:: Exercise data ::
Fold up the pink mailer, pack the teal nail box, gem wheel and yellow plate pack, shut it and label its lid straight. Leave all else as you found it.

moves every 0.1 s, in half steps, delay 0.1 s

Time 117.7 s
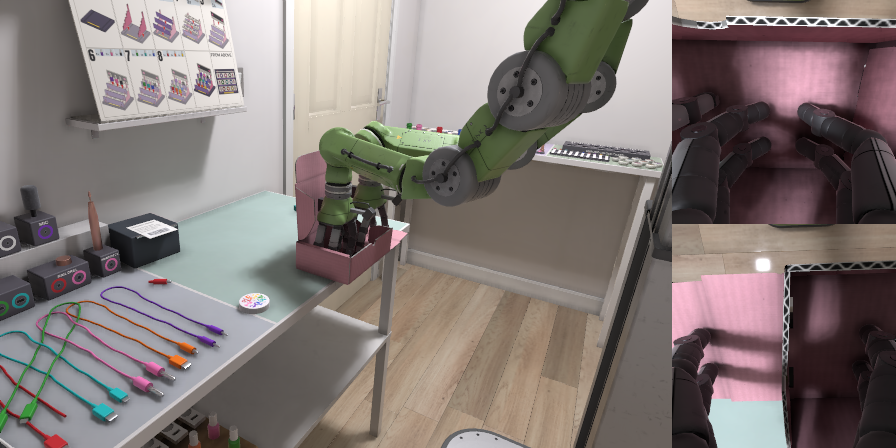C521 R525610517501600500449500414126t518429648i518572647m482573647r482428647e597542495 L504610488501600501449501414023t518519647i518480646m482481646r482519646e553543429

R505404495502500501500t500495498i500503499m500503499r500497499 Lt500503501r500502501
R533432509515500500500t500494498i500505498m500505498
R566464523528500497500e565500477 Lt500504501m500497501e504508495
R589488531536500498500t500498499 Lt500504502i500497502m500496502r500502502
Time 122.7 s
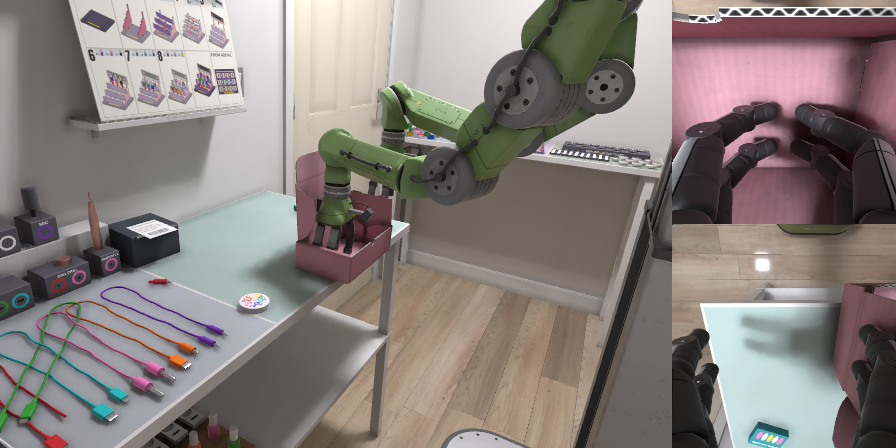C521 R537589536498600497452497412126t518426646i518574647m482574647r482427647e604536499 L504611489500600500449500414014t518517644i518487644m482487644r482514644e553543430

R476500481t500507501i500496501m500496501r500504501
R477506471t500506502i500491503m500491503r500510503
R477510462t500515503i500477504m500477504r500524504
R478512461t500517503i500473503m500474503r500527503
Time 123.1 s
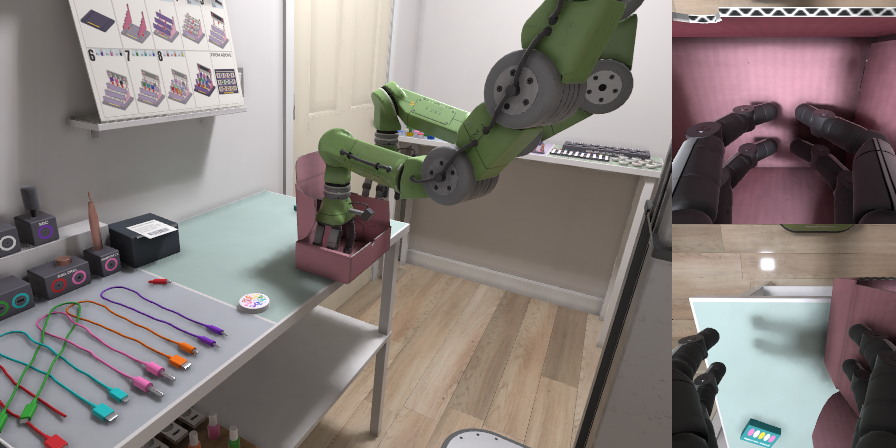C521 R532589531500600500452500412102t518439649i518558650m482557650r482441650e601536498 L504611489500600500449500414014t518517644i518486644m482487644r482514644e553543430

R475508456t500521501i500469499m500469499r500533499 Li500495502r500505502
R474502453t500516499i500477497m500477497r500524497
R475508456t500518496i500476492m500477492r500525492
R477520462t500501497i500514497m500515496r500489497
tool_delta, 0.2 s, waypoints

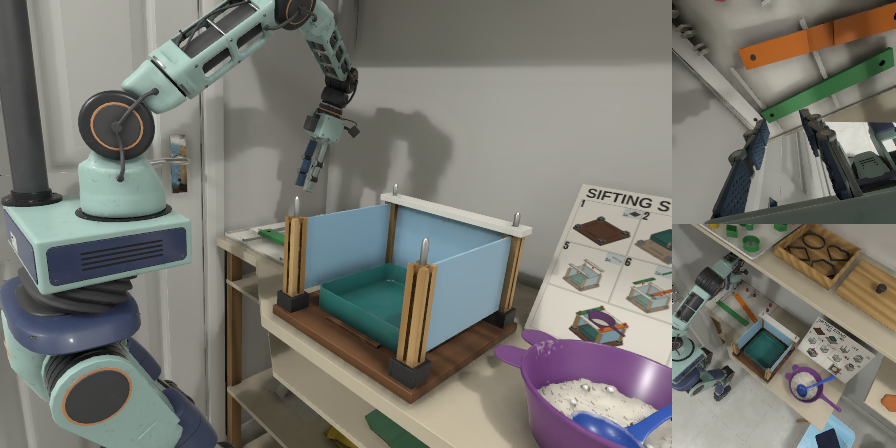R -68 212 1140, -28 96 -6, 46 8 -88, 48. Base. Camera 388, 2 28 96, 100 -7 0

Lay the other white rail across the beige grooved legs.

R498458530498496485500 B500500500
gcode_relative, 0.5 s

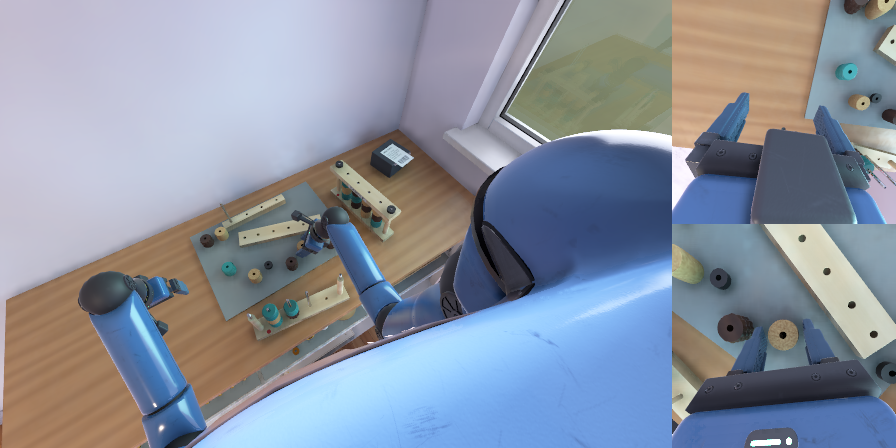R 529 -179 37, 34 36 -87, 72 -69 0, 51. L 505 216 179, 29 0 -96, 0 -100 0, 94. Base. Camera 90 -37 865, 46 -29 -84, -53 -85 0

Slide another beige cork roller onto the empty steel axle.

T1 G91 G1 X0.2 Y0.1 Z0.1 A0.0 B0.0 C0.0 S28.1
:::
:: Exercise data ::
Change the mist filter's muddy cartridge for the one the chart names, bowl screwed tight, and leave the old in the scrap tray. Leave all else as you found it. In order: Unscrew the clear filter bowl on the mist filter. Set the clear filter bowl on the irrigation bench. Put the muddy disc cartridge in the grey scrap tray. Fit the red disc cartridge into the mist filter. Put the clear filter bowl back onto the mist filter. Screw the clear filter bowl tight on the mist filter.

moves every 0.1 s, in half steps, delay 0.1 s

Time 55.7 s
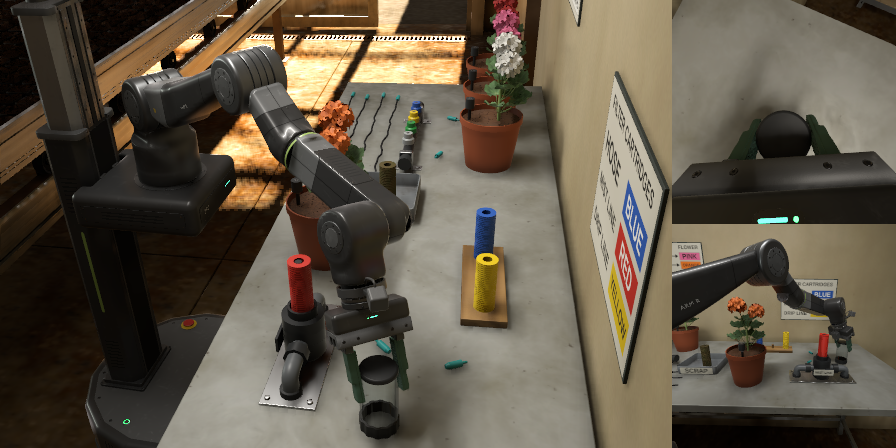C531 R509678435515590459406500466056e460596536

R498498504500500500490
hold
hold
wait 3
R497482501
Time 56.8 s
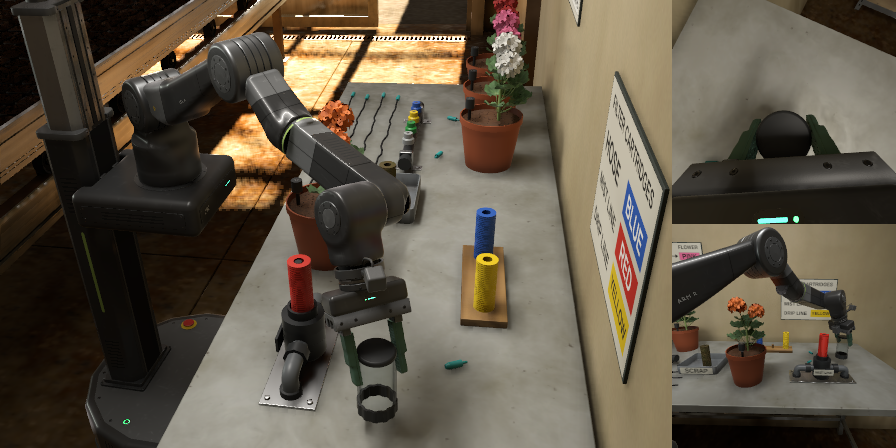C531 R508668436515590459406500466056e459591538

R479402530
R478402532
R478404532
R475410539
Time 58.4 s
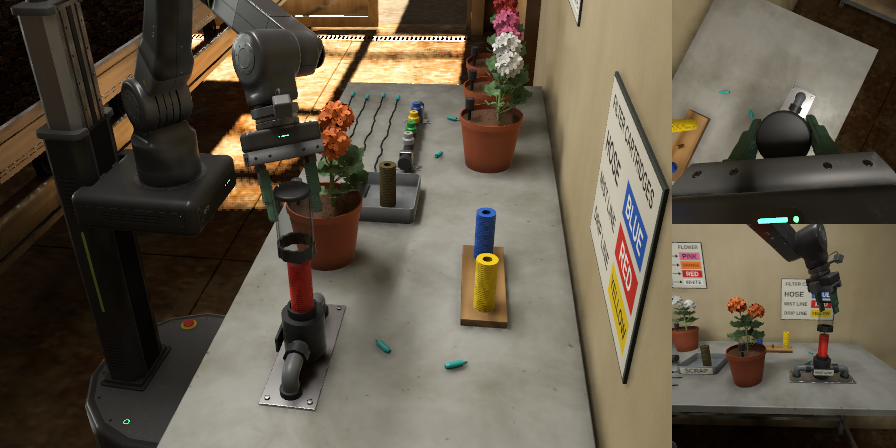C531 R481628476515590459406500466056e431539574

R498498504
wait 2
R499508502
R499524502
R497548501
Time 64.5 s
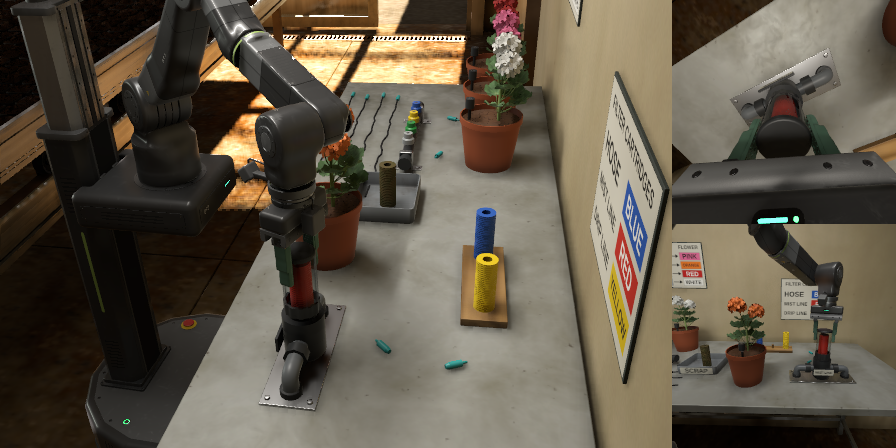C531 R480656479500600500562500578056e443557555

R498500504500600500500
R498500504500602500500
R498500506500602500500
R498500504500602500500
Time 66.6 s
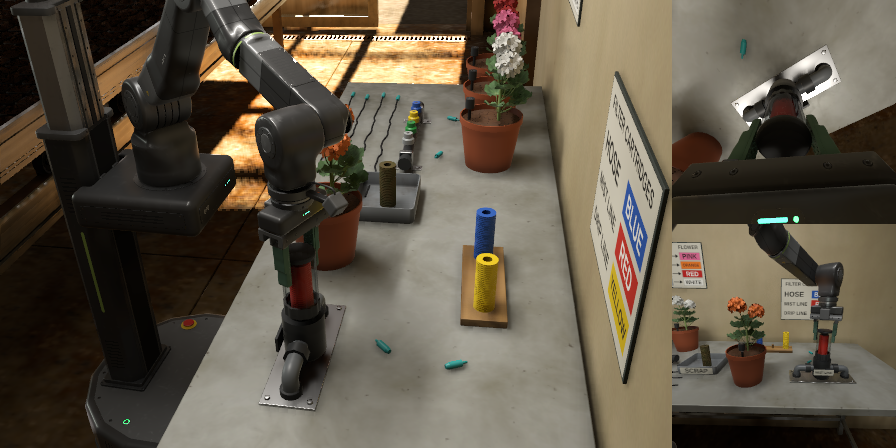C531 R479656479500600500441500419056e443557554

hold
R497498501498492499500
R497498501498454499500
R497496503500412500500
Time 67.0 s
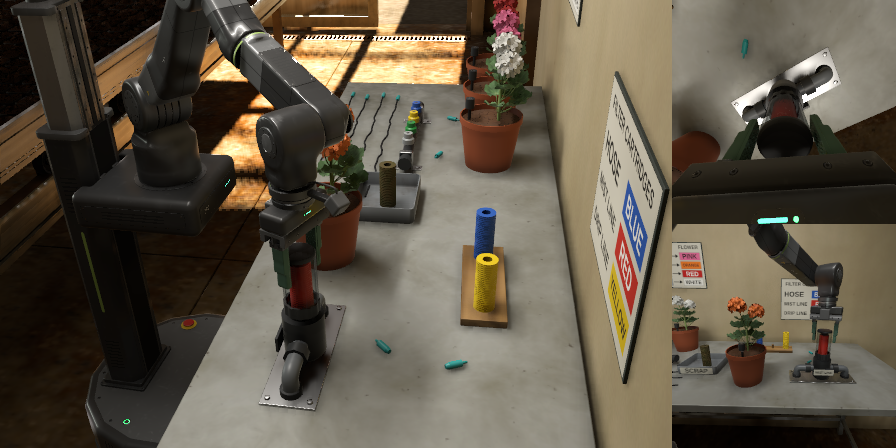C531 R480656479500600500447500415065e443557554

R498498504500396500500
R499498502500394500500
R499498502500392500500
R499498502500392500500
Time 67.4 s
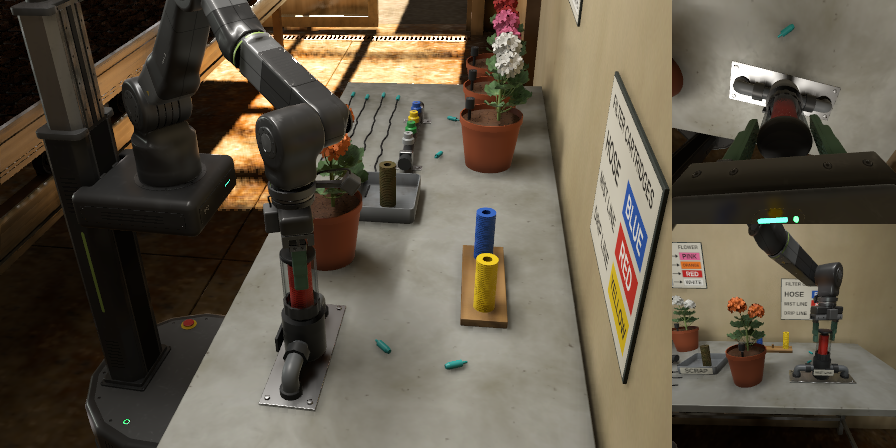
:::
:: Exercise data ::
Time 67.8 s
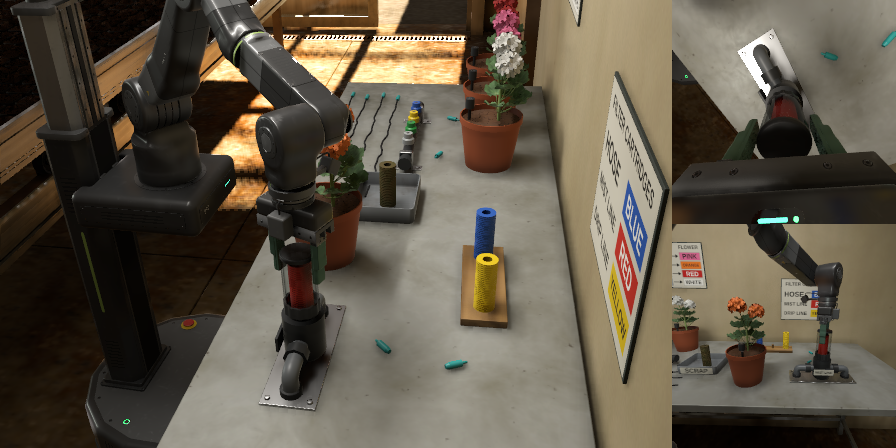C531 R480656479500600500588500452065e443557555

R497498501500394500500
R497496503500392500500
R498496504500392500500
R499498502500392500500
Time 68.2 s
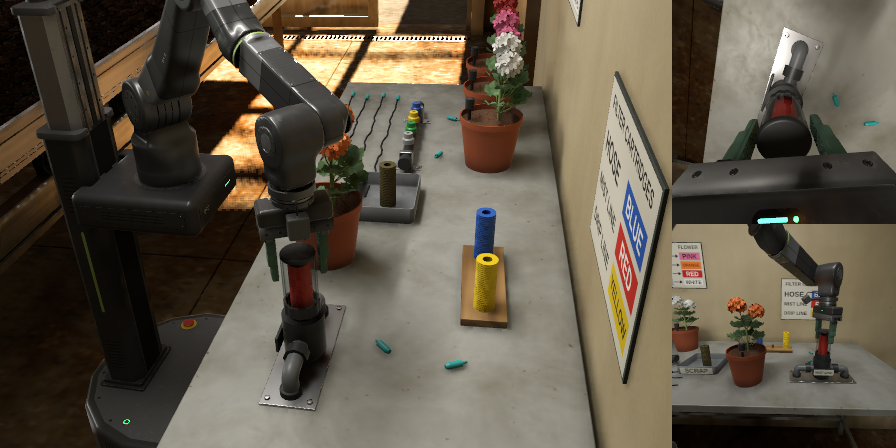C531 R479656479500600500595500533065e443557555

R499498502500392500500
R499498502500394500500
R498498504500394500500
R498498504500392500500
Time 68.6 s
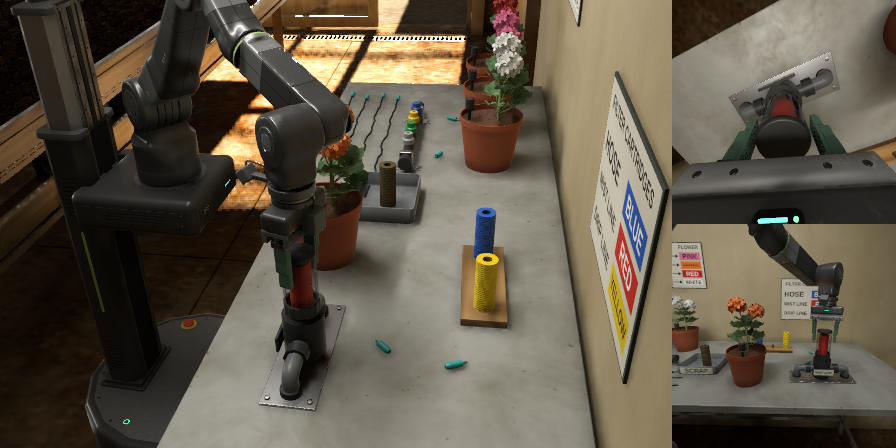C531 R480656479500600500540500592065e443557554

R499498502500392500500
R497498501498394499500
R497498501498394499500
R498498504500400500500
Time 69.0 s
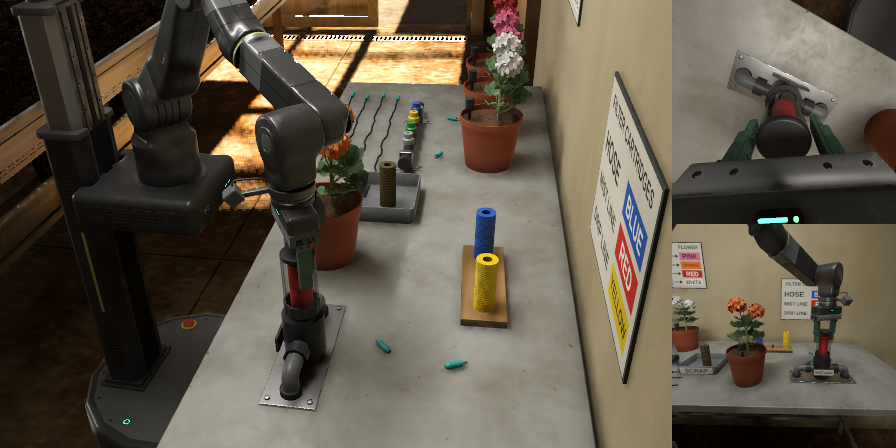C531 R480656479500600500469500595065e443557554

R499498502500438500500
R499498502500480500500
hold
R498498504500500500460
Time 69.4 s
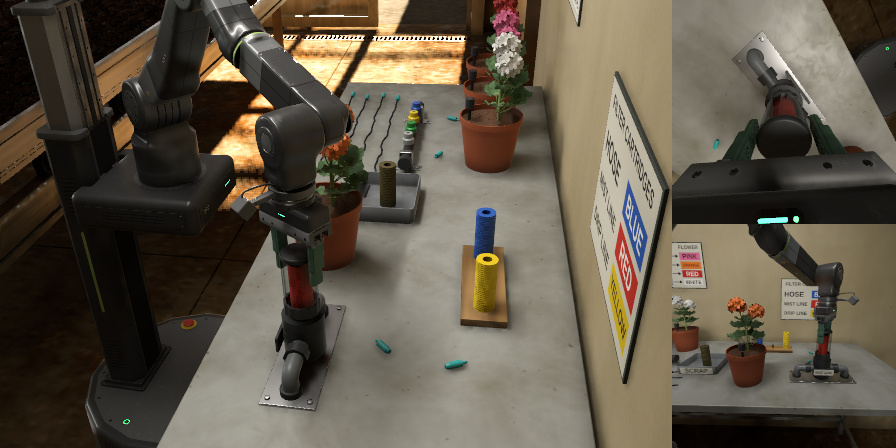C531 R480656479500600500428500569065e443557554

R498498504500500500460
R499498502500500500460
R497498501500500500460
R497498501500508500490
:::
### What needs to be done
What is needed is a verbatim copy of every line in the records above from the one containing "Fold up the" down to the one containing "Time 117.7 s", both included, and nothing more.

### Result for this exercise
Fold up the pink mailer, pack the teal nail box, gem wheel and yellow plate pack, shut it and label its lid straight. Leave all else as you found it.

moves every 0.1 s, in half steps, delay 0.1 s

Time 117.7 s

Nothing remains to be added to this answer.